Leora Goff Wilson with great grandson Daniel Neal Kidney, March 1975, Aurora, Colorado

Grandma Leora came to Colorado with my folks to meet our son, her great grandson, who was fourteen weeks old. When Mom arrived, she had a cold so was afraid to interact with baby Dan, so Grandma kept him busy while I cooked. I was amazed that this 84-year-old could heft him! (The pediatrician had just called him “mighty mite.”)

I made whole wheat muffins for one meal. “Graham Gems,” she remarked. What a delightful name for them.

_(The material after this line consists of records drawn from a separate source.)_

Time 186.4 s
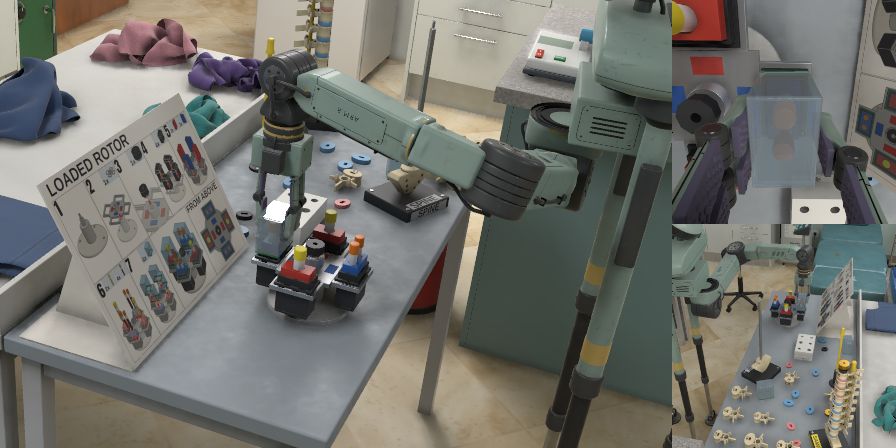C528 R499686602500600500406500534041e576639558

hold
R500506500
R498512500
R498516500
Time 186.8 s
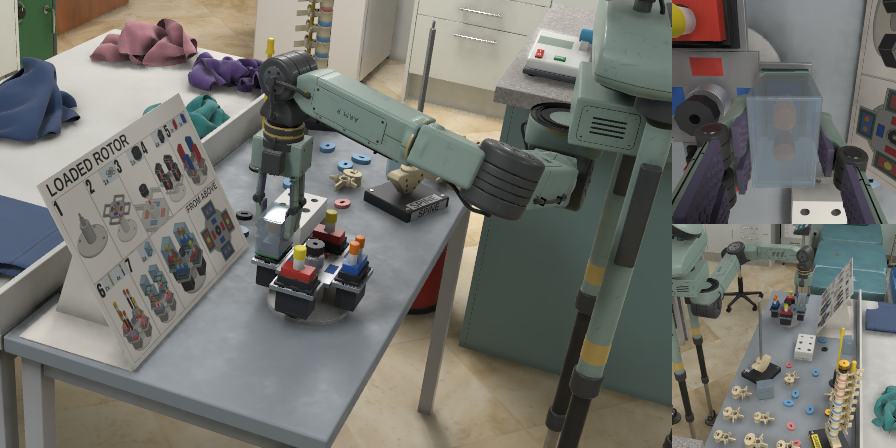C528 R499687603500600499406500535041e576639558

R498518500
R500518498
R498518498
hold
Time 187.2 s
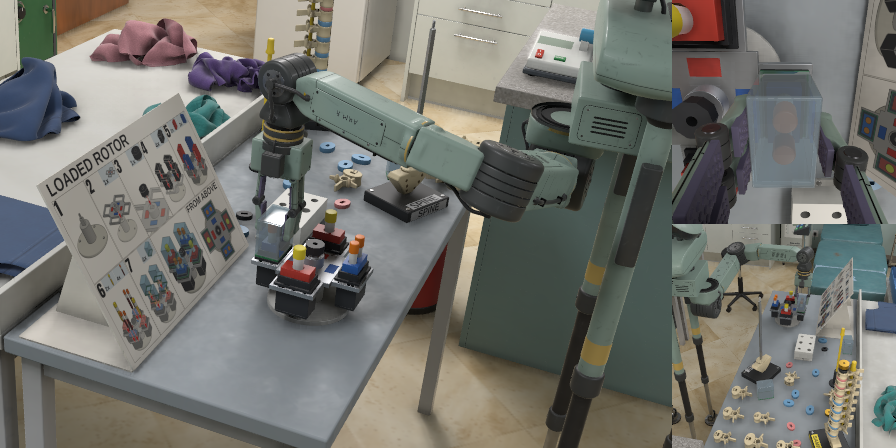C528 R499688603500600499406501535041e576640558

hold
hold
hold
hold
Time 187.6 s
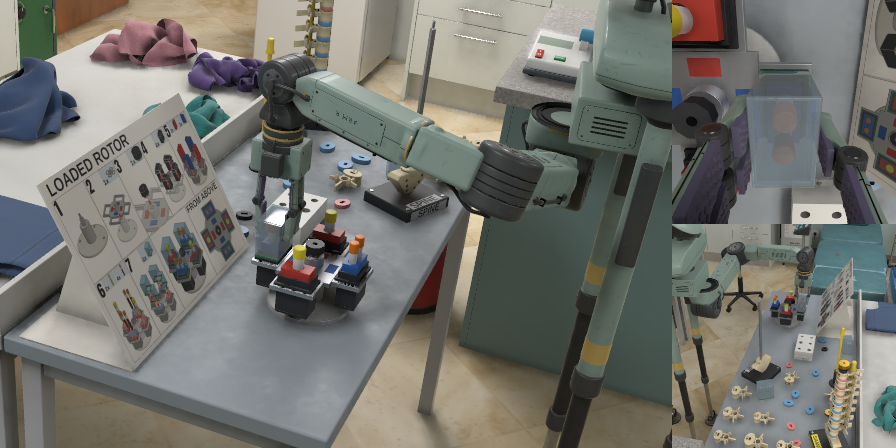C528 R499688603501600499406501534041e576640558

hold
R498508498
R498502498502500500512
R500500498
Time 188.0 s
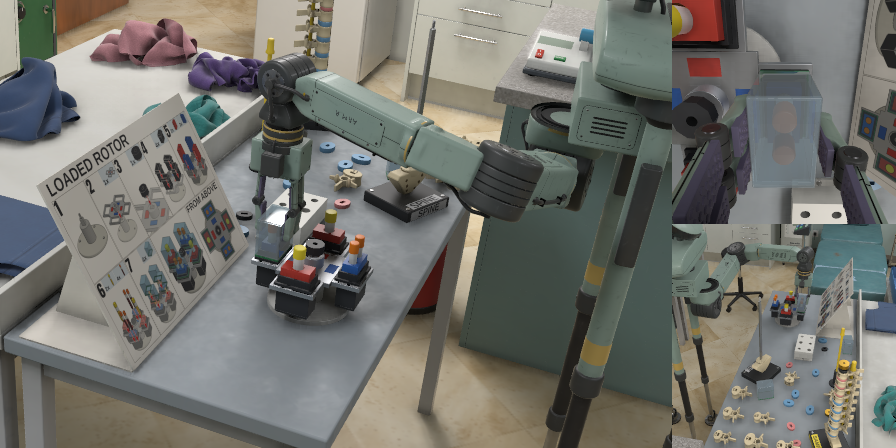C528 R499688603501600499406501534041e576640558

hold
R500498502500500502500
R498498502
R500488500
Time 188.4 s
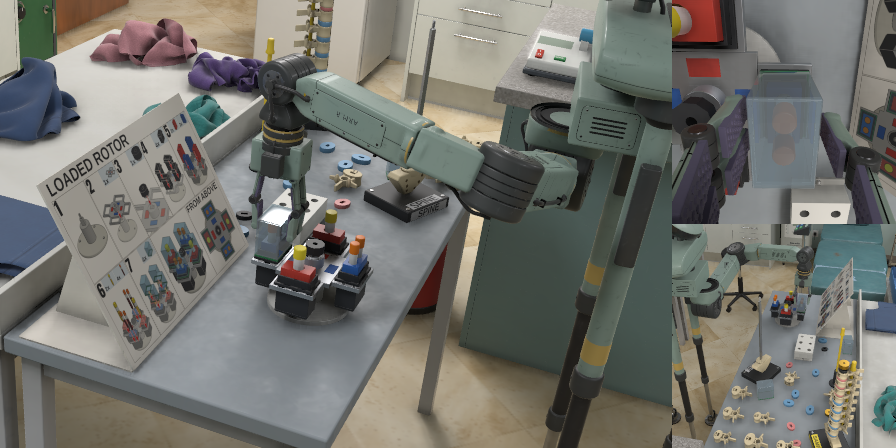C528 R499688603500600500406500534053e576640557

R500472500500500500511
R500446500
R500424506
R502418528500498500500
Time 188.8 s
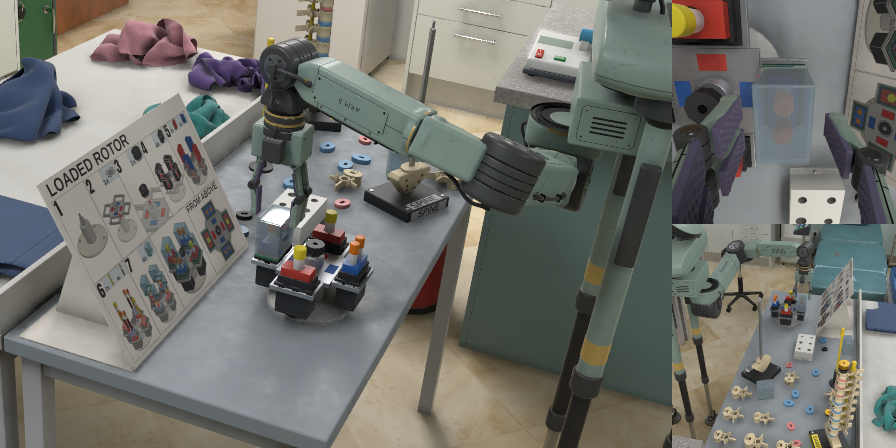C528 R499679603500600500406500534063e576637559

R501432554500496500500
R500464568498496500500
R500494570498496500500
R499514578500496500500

Among her keepsakes was probably her first “cookbook,” a tiny memorandum book where she jotted recipes and pasted in others from newspapers. Just seven pages in is her recipe for Graham Gems.

 

Grandma would have had a wood or cob burning stove so the temperature isn’t listed, but often in other recipes, “moderate oven.” Faint note at the end: “1 doz. Georgia,” so she got the recipe from her sister, Georgia Goff, who was a few years younger, still living at home.

Graham flour is ground more coarse than wheat flour. Something I didn’t know: It was named after Sylvester Graham (1794–1851), who was disgruntled when nutrients such as germ and bran were lost when making white flour for white flour. He believed that using all of the grain in the milling of flour and baking of bread was a remedy for the poor health brought on by changes in diet during the Industrial Revolution.

I don’t make them anymore since I’m gluten intolerant, but if I did, I’d call them Graham Gems.

Whole Wheat Muffins

2 cups whole wheat flour
1/2 cup brown sugar
1 Tablespoon baking powder
1/2 teaspoon salt
1 cup milk
2 eggs
1/4 cup melted butter
Combine dry ingredients in a large bowl. In another bowl, mix milk, eggs, and melted butter. Fold into to dry ingredients just until combined, then fill an oiled dozen-cup muffin tin. Bake at 350 degrees 20 minutes.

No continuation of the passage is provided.